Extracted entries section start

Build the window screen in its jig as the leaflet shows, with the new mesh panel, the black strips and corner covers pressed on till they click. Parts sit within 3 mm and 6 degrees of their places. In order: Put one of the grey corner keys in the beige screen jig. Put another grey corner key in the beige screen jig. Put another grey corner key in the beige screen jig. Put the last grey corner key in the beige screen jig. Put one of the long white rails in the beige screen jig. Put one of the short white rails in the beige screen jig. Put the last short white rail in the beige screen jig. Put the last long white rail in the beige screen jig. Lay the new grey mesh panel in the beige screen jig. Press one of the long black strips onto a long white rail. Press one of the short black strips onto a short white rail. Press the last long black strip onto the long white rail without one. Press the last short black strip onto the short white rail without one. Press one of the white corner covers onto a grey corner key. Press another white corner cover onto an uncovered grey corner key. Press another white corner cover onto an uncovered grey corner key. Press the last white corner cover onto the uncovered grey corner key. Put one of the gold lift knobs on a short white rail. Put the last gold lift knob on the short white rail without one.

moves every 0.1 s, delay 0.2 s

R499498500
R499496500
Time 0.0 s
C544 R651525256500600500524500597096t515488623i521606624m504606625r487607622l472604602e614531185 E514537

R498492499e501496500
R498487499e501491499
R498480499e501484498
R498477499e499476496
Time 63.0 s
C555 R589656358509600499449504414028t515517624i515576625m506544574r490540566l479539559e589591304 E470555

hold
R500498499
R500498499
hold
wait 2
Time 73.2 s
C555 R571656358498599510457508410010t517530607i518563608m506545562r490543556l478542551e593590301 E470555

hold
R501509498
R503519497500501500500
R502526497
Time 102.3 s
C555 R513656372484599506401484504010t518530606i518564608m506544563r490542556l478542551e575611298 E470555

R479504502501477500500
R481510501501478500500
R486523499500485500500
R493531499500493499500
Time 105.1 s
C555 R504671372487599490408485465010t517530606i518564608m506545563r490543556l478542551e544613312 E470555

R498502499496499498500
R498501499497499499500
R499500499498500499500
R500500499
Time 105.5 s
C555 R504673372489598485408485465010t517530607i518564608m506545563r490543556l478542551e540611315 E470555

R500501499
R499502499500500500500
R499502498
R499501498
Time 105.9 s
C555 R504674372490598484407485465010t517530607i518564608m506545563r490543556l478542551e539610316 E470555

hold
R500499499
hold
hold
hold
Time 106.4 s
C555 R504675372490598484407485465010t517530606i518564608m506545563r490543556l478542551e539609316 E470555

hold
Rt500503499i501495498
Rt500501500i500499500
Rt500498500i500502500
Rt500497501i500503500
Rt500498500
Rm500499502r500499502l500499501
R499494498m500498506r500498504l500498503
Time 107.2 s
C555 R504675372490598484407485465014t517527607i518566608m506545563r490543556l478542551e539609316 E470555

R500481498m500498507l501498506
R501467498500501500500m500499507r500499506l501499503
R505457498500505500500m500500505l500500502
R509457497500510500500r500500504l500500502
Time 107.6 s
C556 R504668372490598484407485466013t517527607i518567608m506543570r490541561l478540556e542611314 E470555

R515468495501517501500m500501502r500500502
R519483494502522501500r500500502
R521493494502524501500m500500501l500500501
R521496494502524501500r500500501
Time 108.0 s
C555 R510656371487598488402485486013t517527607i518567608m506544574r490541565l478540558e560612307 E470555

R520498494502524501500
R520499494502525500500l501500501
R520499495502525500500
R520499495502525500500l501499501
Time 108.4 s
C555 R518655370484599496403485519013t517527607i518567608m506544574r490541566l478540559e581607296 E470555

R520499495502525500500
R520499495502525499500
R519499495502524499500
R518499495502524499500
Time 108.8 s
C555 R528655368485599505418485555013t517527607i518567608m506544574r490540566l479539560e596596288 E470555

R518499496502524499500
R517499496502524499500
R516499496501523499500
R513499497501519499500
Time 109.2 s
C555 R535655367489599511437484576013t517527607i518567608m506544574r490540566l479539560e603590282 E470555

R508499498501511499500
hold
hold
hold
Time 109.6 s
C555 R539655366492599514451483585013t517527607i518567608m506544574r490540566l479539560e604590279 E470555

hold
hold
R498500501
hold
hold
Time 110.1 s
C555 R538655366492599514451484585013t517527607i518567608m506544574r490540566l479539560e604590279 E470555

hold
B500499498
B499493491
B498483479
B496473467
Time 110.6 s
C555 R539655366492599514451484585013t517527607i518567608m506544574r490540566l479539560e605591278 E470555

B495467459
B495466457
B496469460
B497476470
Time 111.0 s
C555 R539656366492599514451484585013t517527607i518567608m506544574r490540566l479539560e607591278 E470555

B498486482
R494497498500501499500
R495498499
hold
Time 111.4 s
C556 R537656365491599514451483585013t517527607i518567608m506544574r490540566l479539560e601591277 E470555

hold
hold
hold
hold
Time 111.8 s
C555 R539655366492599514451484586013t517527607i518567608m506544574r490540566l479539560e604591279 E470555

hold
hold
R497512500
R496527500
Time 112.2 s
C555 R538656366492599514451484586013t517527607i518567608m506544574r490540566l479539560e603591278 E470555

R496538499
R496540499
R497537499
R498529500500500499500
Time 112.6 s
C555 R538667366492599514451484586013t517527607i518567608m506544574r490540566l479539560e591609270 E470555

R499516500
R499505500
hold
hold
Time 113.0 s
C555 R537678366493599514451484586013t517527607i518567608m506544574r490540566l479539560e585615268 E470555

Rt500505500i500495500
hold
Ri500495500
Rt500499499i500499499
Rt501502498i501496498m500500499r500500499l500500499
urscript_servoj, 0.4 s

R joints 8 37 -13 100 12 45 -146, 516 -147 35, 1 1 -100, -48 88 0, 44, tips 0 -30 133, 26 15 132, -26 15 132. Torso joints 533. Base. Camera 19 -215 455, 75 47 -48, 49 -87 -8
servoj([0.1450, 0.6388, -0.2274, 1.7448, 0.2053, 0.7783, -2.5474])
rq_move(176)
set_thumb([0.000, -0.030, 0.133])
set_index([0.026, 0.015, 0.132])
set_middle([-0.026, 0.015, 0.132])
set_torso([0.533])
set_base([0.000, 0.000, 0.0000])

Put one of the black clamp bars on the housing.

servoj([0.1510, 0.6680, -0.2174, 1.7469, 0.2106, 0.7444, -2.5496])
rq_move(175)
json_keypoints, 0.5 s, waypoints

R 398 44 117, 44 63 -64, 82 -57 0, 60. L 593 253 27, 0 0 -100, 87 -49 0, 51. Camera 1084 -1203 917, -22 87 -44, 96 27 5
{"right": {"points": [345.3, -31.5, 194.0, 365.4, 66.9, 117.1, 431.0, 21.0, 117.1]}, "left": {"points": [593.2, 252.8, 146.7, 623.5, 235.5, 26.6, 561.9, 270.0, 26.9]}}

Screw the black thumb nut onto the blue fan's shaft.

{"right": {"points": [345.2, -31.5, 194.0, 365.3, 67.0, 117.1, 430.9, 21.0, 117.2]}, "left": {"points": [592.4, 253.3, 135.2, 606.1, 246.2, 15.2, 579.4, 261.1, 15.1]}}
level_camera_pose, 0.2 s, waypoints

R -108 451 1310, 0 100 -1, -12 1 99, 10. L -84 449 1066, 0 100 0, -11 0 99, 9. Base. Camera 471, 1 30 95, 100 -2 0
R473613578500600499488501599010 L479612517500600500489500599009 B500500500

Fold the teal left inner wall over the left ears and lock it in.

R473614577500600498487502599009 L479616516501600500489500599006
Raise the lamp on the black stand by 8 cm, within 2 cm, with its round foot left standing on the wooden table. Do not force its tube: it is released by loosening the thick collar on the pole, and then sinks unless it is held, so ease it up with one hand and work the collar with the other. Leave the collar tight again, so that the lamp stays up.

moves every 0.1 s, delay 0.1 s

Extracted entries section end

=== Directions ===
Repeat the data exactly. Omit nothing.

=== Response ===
Build the window screen in its jig as the leaflet shows, with the new mesh panel, the black strips and corner covers pressed on till they click. Parts sit within 3 mm and 6 degrees of their places. In order: Put one of the grey corner keys in the beige screen jig. Put another grey corner key in the beige screen jig. Put another grey corner key in the beige screen jig. Put the last grey corner key in the beige screen jig. Put one of the long white rails in the beige screen jig. Put one of the short white rails in the beige screen jig. Put the last short white rail in the beige screen jig. Put the last long white rail in the beige screen jig. Lay the new grey mesh panel in the beige screen jig. Press one of the long black strips onto a long white rail. Press one of the short black strips onto a short white rail. Press the last long black strip onto the long white rail without one. Press the last short black strip onto the short white rail without one. Press one of the white corner covers onto a grey corner key. Press another white corner cover onto an uncovered grey corner key. Press another white corner cover onto an uncovered grey corner key. Press the last white corner cover onto the uncovered grey corner key. Put one of the gold lift knobs on a short white rail. Put the last gold lift knob on the short white rail without one.

moves every 0.1 s, delay 0.2 s

R499498500
R499496500
Time 0.0 s
C544 R651525256500600500524500597096t515488623i521606624m504606625r487607622l472604602e614531185 E514537

R498492499e501496500
R498487499e501491499
R498480499e501484498
R498477499e499476496
Time 63.0 s
C555 R589656358509600499449504414028t515517624i515576625m506544574r490540566l479539559e589591304 E470555

hold
R500498499
R500498499
hold
wait 2
Time 73.2 s
C555 R571656358498599510457508410010t517530607i518563608m506545562r490543556l478542551e593590301 E470555

hold
R501509498
R503519497500501500500
R502526497
Time 102.3 s
C555 R513656372484599506401484504010t518530606i518564608m506544563r490542556l478542551e575611298 E470555

R479504502501477500500
R481510501501478500500
R486523499500485500500
R493531499500493499500
Time 105.1 s
C555 R504671372487599490408485465010t517530606i518564608m506545563r490543556l478542551e544613312 E470555

R498502499496499498500
R498501499497499499500
R499500499498500499500
R500500499
Time 105.5 s
C555 R504673372489598485408485465010t517530607i518564608m506545563r490543556l478542551e540611315 E470555

R500501499
R499502499500500500500
R499502498
R499501498
Time 105.9 s
C555 R504674372490598484407485465010t517530607i518564608m506545563r490543556l478542551e539610316 E470555

hold
R500499499
hold
hold
hold
Time 106.4 s
C555 R504675372490598484407485465010t517530606i518564608m506545563r490543556l478542551e539609316 E470555

hold
Rt500503499i501495498
Rt500501500i500499500
Rt500498500i500502500
Rt500497501i500503500
Rt500498500
Rm500499502r500499502l500499501
R499494498m500498506r500498504l500498503
Time 107.2 s
C555 R504675372490598484407485465014t517527607i518566608m506545563r490543556l478542551e539609316 E470555

R500481498m500498507l501498506
R501467498500501500500m500499507r500499506l501499503
R505457498500505500500m500500505l500500502
R509457497500510500500r500500504l500500502
Time 107.6 s
C556 R504668372490598484407485466013t517527607i518567608m506543570r490541561l478540556e542611314 E470555

R515468495501517501500m500501502r500500502
R519483494502522501500r500500502
R521493494502524501500m500500501l500500501
R521496494502524501500r500500501
Time 108.0 s
C555 R510656371487598488402485486013t517527607i518567608m506544574r490541565l478540558e560612307 E470555

R520498494502524501500
R520499494502525500500l501500501
R520499495502525500500
R520499495502525500500l501499501
Time 108.4 s
C555 R518655370484599496403485519013t517527607i518567608m506544574r490541566l478540559e581607296 E470555

R520499495502525500500
R520499495502525499500
R519499495502524499500
R518499495502524499500
Time 108.8 s
C555 R528655368485599505418485555013t517527607i518567608m506544574r490540566l479539560e596596288 E470555

R518499496502524499500
R517499496502524499500
R516499496501523499500
R513499497501519499500
Time 109.2 s
C555 R535655367489599511437484576013t517527607i518567608m506544574r490540566l479539560e603590282 E470555

R508499498501511499500
hold
hold
hold
Time 109.6 s
C555 R539655366492599514451483585013t517527607i518567608m506544574r490540566l479539560e604590279 E470555

hold
hold
R498500501
hold
hold
Time 110.1 s
C555 R538655366492599514451484585013t517527607i518567608m506544574r490540566l479539560e604590279 E470555

hold
B500499498
B499493491
B498483479
B496473467
Time 110.6 s
C555 R539655366492599514451484585013t517527607i518567608m506544574r490540566l479539560e605591278 E470555

B495467459
B495466457
B496469460
B497476470
Time 111.0 s
C555 R539656366492599514451484585013t517527607i518567608m506544574r490540566l479539560e607591278 E470555

B498486482
R494497498500501499500
R495498499
hold
Time 111.4 s
C556 R537656365491599514451483585013t517527607i518567608m506544574r490540566l479539560e601591277 E470555

hold
hold
hold
hold
Time 111.8 s
C555 R539655366492599514451484586013t517527607i518567608m506544574r490540566l479539560e604591279 E470555

hold
hold
R497512500
R496527500
Time 112.2 s
C555 R538656366492599514451484586013t517527607i518567608m506544574r490540566l479539560e603591278 E470555

R496538499
R496540499
R497537499
R498529500500500499500
Time 112.6 s
C555 R538667366492599514451484586013t517527607i518567608m506544574r490540566l479539560e591609270 E470555

R499516500
R499505500
hold
hold
Time 113.0 s
C555 R537678366493599514451484586013t517527607i518567608m506544574r490540566l479539560e585615268 E470555

Rt500505500i500495500
hold
Ri500495500
Rt500499499i500499499
Rt501502498i501496498m500500499r500500499l500500499
urscript_servoj, 0.4 s

R joints 8 37 -13 100 12 45 -146, 516 -147 35, 1 1 -100, -48 88 0, 44, tips 0 -30 133, 26 15 132, -26 15 132. Torso joints 533. Base. Camera 19 -215 455, 75 47 -48, 49 -87 -8
servoj([0.1450, 0.6388, -0.2274, 1.7448, 0.2053, 0.7783, -2.5474])
rq_move(176)
set_thumb([0.000, -0.030, 0.133])
set_index([0.026, 0.015, 0.132])
set_middle([-0.026, 0.015, 0.132])
set_torso([0.533])
set_base([0.000, 0.000, 0.0000])

Put one of the black clamp bars on the housing.

servoj([0.1510, 0.6680, -0.2174, 1.7469, 0.2106, 0.7444, -2.5496])
rq_move(175)
json_keypoints, 0.5 s, waypoints

R 398 44 117, 44 63 -64, 82 -57 0, 60. L 593 253 27, 0 0 -100, 87 -49 0, 51. Camera 1084 -1203 917, -22 87 -44, 96 27 5
{"right": {"points": [345.3, -31.5, 194.0, 365.4, 66.9, 117.1, 431.0, 21.0, 117.1]}, "left": {"points": [593.2, 252.8, 146.7, 623.5, 235.5, 26.6, 561.9, 270.0, 26.9]}}

Screw the black thumb nut onto the blue fan's shaft.

{"right": {"points": [345.2, -31.5, 194.0, 365.3, 67.0, 117.1, 430.9, 21.0, 117.2]}, "left": {"points": [592.4, 253.3, 135.2, 606.1, 246.2, 15.2, 579.4, 261.1, 15.1]}}
level_camera_pose, 0.2 s, waypoints

R -108 451 1310, 0 100 -1, -12 1 99, 10. L -84 449 1066, 0 100 0, -11 0 99, 9. Base. Camera 471, 1 30 95, 100 -2 0
R473613578500600499488501599010 L479612517500600500489500599009 B500500500

Fold the teal left inner wall over the left ears and lock it in.

R473614577500600498487502599009 L479616516501600500489500599006
Raise the lamp on the black stand by 8 cm, within 2 cm, with its round foot left standing on the wooden table. Do not force its tube: it is released by loosening the thick collar on the pole, and then sinks unless it is held, so ease it up with one hand and work the collar with the other. Leave the collar tight again, so that the lamp stays up.

moves every 0.1 s, delay 0.1 s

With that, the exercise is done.